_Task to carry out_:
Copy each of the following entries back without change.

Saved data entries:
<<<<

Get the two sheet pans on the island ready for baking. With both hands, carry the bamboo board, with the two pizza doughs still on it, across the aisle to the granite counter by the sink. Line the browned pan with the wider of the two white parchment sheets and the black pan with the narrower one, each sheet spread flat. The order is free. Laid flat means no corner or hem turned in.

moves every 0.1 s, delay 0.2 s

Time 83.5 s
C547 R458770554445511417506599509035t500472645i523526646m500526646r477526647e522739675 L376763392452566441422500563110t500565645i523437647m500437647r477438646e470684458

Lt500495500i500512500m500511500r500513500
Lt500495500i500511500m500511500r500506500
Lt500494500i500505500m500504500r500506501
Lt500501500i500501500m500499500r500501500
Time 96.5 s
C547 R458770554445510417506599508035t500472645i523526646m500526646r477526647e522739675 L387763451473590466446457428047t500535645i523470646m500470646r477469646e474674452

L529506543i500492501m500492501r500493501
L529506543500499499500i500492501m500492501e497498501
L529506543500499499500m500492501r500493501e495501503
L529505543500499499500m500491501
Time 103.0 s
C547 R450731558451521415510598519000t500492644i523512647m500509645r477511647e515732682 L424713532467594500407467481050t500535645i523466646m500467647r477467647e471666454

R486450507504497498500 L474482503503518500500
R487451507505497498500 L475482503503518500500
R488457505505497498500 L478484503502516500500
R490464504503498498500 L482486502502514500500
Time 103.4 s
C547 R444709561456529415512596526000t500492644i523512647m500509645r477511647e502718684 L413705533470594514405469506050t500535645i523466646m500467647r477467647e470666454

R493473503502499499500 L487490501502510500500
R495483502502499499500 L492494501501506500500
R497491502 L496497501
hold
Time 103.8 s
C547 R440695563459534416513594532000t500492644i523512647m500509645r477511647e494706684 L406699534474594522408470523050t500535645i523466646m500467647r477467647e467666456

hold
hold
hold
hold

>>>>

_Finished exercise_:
Get the two sheet pans on the island ready for baking. With both hands, carry the bamboo board, with the two pizza doughs still on it, across the aisle to the granite counter by the sink. Line the browned pan with the wider of the two white parchment sheets and the black pan with the narrower one, each sheet spread flat. The order is free. Laid flat means no corner or hem turned in.

moves every 0.1 s, delay 0.2 s

Time 83.5 s
C547 R458770554445511417506599509035t500472645i523526646m500526646r477526647e522739675 L376763392452566441422500563110t500565645i523437647m500437647r477438646e470684458

Lt500495500i500512500m500511500r500513500
Lt500495500i500511500m500511500r500506500
Lt500494500i500505500m500504500r500506501
Lt500501500i500501500m500499500r500501500
Time 96.5 s
C547 R458770554445510417506599508035t500472645i523526646m500526646r477526647e522739675 L387763451473590466446457428047t500535645i523470646m500470646r477469646e474674452

L529506543i500492501m500492501r500493501
L529506543500499499500i500492501m500492501e497498501
L529506543500499499500m500492501r500493501e495501503
L529505543500499499500m500491501
Time 103.0 s
C547 R450731558451521415510598519000t500492644i523512647m500509645r477511647e515732682 L424713532467594500407467481050t500535645i523466646m500467647r477467647e471666454

R486450507504497498500 L474482503503518500500
R487451507505497498500 L475482503503518500500
R488457505505497498500 L478484503502516500500
R490464504503498498500 L482486502502514500500
Time 103.4 s
C547 R444709561456529415512596526000t500492644i523512647m500509645r477511647e502718684 L413705533470594514405469506050t500535645i523466646m500467647r477467647e470666454

R493473503502499499500 L487490501502510500500
R495483502502499499500 L492494501501506500500
R497491502 L496497501
hold
Time 103.8 s
C547 R440695563459534416513594532000t500492644i523512647m500509645r477511647e494706684 L406699534474594522408470523050t500535645i523466646m500467647r477467647e467666456

hold
hold
hold
hold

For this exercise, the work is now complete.